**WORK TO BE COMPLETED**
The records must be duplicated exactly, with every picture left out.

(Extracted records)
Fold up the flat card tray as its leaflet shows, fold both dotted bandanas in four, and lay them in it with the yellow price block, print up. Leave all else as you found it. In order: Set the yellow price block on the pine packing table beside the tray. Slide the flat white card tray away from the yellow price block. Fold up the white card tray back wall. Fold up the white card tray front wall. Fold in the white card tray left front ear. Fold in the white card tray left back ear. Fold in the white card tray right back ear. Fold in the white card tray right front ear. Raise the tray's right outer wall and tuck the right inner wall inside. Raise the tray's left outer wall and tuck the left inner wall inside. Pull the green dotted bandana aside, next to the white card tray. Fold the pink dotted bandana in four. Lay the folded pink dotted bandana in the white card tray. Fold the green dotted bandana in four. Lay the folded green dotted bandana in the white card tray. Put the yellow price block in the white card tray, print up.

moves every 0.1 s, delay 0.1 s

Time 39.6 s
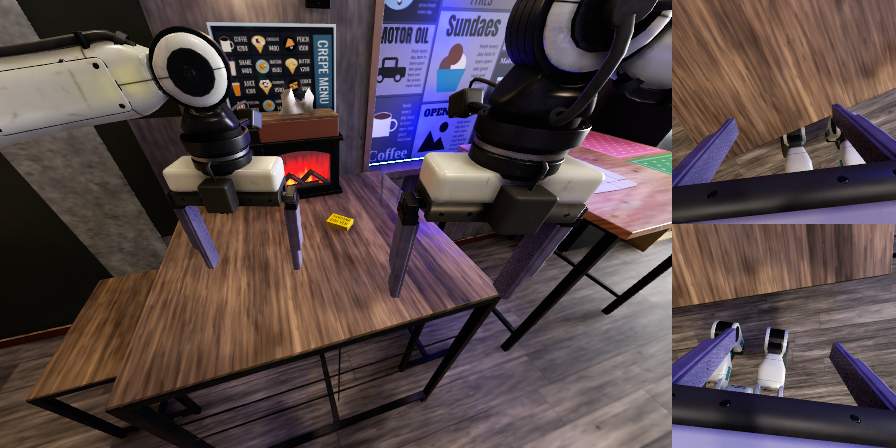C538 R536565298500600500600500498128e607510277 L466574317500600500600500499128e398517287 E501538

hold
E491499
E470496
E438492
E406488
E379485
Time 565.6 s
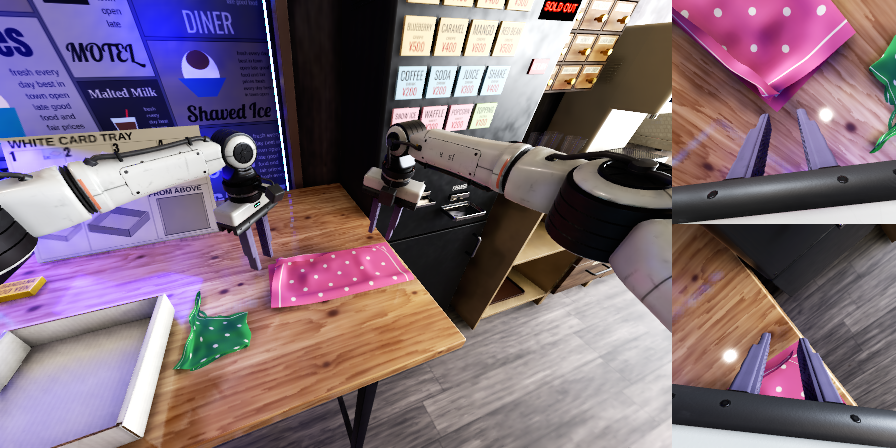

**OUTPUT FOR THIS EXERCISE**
Fold up the flat card tray as its leaflet shows, fold both dotted bandanas in four, and lay them in it with the yellow price block, print up. Leave all else as you found it. In order: Set the yellow price block on the pine packing table beside the tray. Slide the flat white card tray away from the yellow price block. Fold up the white card tray back wall. Fold up the white card tray front wall. Fold in the white card tray left front ear. Fold in the white card tray left back ear. Fold in the white card tray right back ear. Fold in the white card tray right front ear. Raise the tray's right outer wall and tuck the right inner wall inside. Raise the tray's left outer wall and tuck the left inner wall inside. Pull the green dotted bandana aside, next to the white card tray. Fold the pink dotted bandana in four. Lay the folded pink dotted bandana in the white card tray. Fold the green dotted bandana in four. Lay the folded green dotted bandana in the white card tray. Put the yellow price block in the white card tray, print up.

moves every 0.1 s, delay 0.1 s

Time 39.6 s
C538 R536565298500600500600500498128e607510277 L466574317500600500600500499128e398517287 E501538

hold
E491499
E470496
E438492
E406488
E379485
Time 565.6 s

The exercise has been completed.